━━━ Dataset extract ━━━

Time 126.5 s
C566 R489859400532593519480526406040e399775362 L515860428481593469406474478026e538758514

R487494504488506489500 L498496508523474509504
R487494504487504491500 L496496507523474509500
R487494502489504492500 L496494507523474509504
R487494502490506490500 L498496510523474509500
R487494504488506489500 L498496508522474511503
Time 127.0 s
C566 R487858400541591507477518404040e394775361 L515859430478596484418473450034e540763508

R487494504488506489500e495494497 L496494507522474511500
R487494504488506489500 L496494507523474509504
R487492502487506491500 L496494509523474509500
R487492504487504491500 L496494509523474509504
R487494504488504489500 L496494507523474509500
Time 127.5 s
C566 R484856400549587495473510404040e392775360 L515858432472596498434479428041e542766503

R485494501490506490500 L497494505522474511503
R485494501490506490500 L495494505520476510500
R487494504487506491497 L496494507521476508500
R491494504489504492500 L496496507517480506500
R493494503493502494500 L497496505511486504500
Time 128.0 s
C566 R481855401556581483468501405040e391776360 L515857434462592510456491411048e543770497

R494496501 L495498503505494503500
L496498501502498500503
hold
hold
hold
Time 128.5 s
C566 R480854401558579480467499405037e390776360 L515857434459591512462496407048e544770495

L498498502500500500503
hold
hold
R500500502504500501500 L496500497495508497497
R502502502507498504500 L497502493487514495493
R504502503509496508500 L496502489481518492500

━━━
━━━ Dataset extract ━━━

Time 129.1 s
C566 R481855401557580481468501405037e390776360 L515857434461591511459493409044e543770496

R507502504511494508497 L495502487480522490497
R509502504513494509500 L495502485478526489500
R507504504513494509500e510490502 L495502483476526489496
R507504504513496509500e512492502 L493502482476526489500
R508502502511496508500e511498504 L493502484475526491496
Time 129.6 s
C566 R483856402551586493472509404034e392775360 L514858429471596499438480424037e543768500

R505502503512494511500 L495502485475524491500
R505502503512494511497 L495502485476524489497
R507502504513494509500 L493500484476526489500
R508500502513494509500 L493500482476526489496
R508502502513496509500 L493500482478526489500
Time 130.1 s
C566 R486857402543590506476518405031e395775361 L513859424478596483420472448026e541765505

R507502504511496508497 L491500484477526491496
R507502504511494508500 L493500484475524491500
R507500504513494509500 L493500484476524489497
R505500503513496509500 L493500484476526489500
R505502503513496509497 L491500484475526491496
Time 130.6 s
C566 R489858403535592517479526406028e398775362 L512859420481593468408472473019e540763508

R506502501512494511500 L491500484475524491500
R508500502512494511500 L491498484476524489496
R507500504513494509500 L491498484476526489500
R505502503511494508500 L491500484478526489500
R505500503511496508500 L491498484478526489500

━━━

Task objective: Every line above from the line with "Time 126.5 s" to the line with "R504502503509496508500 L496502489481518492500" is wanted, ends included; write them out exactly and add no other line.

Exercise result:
Time 126.5 s
C566 R489859400532593519480526406040e399775362 L515860428481593469406474478026e538758514

R487494504488506489500 L498496508523474509504
R487494504487504491500 L496496507523474509500
R487494502489504492500 L496494507523474509504
R487494502490506490500 L498496510523474509500
R487494504488506489500 L498496508522474511503
Time 127.0 s
C566 R487858400541591507477518404040e394775361 L515859430478596484418473450034e540763508

R487494504488506489500e495494497 L496494507522474511500
R487494504488506489500 L496494507523474509504
R487492502487506491500 L496494509523474509500
R487492504487504491500 L496494509523474509504
R487494504488504489500 L496494507523474509500
Time 127.5 s
C566 R484856400549587495473510404040e392775360 L515858432472596498434479428041e542766503

R485494501490506490500 L497494505522474511503
R485494501490506490500 L495494505520476510500
R487494504487506491497 L496494507521476508500
R491494504489504492500 L496496507517480506500
R493494503493502494500 L497496505511486504500
Time 128.0 s
C566 R481855401556581483468501405040e391776360 L515857434462592510456491411048e543770497

R494496501 L495498503505494503500
L496498501502498500503
hold
hold
hold
Time 128.5 s
C566 R480854401558579480467499405037e390776360 L515857434459591512462496407048e544770495

L498498502500500500503
hold
hold
R500500502504500501500 L496500497495508497497
R502502502507498504500 L497502493487514495493
R504502503509496508500 L496502489481518492500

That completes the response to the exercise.